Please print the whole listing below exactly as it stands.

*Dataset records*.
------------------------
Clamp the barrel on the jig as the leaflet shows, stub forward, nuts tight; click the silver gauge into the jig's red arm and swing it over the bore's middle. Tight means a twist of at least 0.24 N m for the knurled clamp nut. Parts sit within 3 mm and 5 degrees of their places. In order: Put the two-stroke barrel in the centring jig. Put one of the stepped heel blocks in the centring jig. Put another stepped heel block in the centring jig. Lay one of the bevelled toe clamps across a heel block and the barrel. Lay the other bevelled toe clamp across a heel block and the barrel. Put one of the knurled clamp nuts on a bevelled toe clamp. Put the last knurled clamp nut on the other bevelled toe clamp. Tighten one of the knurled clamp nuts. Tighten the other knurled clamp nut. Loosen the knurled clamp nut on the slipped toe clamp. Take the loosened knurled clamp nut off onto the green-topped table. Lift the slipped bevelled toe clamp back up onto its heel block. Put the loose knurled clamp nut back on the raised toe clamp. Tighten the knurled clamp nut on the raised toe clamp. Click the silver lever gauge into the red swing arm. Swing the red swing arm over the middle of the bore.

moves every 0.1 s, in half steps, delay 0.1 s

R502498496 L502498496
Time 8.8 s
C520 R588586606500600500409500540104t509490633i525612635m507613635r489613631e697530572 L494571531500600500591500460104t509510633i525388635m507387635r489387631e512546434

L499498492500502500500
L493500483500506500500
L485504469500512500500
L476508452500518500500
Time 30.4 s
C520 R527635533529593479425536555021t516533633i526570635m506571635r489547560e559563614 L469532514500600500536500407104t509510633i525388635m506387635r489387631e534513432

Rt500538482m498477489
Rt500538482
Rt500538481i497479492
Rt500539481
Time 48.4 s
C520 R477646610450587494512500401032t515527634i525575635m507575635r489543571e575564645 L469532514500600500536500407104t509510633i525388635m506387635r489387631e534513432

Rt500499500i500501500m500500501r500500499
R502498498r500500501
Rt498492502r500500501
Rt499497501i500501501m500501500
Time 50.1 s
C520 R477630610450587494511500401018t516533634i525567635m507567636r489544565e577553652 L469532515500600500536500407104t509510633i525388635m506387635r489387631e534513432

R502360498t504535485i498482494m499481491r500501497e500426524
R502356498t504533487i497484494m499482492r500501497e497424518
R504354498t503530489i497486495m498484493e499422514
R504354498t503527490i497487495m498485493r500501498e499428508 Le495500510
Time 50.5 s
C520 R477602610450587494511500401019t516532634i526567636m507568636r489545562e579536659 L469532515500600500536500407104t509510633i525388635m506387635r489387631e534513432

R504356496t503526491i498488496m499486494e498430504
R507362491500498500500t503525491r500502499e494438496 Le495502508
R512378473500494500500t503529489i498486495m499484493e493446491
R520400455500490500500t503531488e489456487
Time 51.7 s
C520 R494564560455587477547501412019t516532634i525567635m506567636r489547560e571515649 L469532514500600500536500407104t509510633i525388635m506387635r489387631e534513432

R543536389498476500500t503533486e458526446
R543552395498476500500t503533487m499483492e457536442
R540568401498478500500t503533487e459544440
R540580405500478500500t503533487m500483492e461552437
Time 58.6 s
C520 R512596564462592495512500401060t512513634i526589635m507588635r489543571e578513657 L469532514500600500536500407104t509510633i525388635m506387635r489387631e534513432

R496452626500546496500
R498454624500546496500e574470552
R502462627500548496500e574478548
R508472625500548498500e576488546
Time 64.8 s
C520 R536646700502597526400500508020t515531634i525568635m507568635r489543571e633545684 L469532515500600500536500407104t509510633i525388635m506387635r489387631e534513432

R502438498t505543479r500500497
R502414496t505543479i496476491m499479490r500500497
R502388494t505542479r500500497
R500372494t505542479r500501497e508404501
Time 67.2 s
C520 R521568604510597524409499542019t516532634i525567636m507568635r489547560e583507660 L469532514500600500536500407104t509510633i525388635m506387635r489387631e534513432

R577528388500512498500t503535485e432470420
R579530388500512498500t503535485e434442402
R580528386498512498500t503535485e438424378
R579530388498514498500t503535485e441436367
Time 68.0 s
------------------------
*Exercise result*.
Clamp the barrel on the jig as the leaflet shows, stub forward, nuts tight; click the silver gauge into the jig's red arm and swing it over the bore's middle. Tight means a twist of at least 0.24 N m for the knurled clamp nut. Parts sit within 3 mm and 5 degrees of their places. In order: Put the two-stroke barrel in the centring jig. Put one of the stepped heel blocks in the centring jig. Put another stepped heel block in the centring jig. Lay one of the bevelled toe clamps across a heel block and the barrel. Lay the other bevelled toe clamp across a heel block and the barrel. Put one of the knurled clamp nuts on a bevelled toe clamp. Put the last knurled clamp nut on the other bevelled toe clamp. Tighten one of the knurled clamp nuts. Tighten the other knurled clamp nut. Loosen the knurled clamp nut on the slipped toe clamp. Take the loosened knurled clamp nut off onto the green-topped table. Lift the slipped bevelled toe clamp back up onto its heel block. Put the loose knurled clamp nut back on the raised toe clamp. Tighten the knurled clamp nut on the raised toe clamp. Click the silver lever gauge into the red swing arm. Swing the red swing arm over the middle of the bore.

moves every 0.1 s, in half steps, delay 0.1 s

R502498496 L502498496
Time 8.8 s
C520 R588586606500600500409500540104t509490633i525612635m507613635r489613631e697530572 L494571531500600500591500460104t509510633i525388635m507387635r489387631e512546434

L499498492500502500500
L493500483500506500500
L485504469500512500500
L476508452500518500500
Time 30.4 s
C520 R527635533529593479425536555021t516533633i526570635m506571635r489547560e559563614 L469532514500600500536500407104t509510633i525388635m506387635r489387631e534513432

Rt500538482m498477489
Rt500538482
Rt500538481i497479492
Rt500539481
Time 48.4 s
C520 R477646610450587494512500401032t515527634i525575635m507575635r489543571e575564645 L469532514500600500536500407104t509510633i525388635m506387635r489387631e534513432

Rt500499500i500501500m500500501r500500499
R502498498r500500501
Rt498492502r500500501
Rt499497501i500501501m500501500
Time 50.1 s
C520 R477630610450587494511500401018t516533634i525567635m507567636r489544565e577553652 L469532515500600500536500407104t509510633i525388635m506387635r489387631e534513432

R502360498t504535485i498482494m499481491r500501497e500426524
R502356498t504533487i497484494m499482492r500501497e497424518
R504354498t503530489i497486495m498484493e499422514
R504354498t503527490i497487495m498485493r500501498e499428508 Le495500510
Time 50.5 s
C520 R477602610450587494511500401019t516532634i526567636m507568636r489545562e579536659 L469532515500600500536500407104t509510633i525388635m506387635r489387631e534513432

R504356496t503526491i498488496m499486494e498430504
R507362491500498500500t503525491r500502499e494438496 Le495502508
R512378473500494500500t503529489i498486495m499484493e493446491
R520400455500490500500t503531488e489456487
Time 51.7 s
C520 R494564560455587477547501412019t516532634i525567635m506567636r489547560e571515649 L469532514500600500536500407104t509510633i525388635m506387635r489387631e534513432

R543536389498476500500t503533486e458526446
R543552395498476500500t503533487m499483492e457536442
R540568401498478500500t503533487e459544440
R540580405500478500500t503533487m500483492e461552437
Time 58.6 s
C520 R512596564462592495512500401060t512513634i526589635m507588635r489543571e578513657 L469532514500600500536500407104t509510633i525388635m506387635r489387631e534513432

R496452626500546496500
R498454624500546496500e574470552
R502462627500548496500e574478548
R508472625500548498500e576488546
Time 64.8 s
C520 R536646700502597526400500508020t515531634i525568635m507568635r489543571e633545684 L469532515500600500536500407104t509510633i525388635m506387635r489387631e534513432

R502438498t505543479r500500497
R502414496t505543479i496476491m499479490r500500497
R502388494t505542479r500500497
R500372494t505542479r500501497e508404501
Time 67.2 s
C520 R521568604510597524409499542019t516532634i525567636m507568635r489547560e583507660 L469532514500600500536500407104t509510633i525388635m506387635r489387631e534513432

R577528388500512498500t503535485e432470420
R579530388500512498500t503535485e434442402
R580528386498512498500t503535485e438424378
R579530388498514498500t503535485e441436367
Time 68.0 s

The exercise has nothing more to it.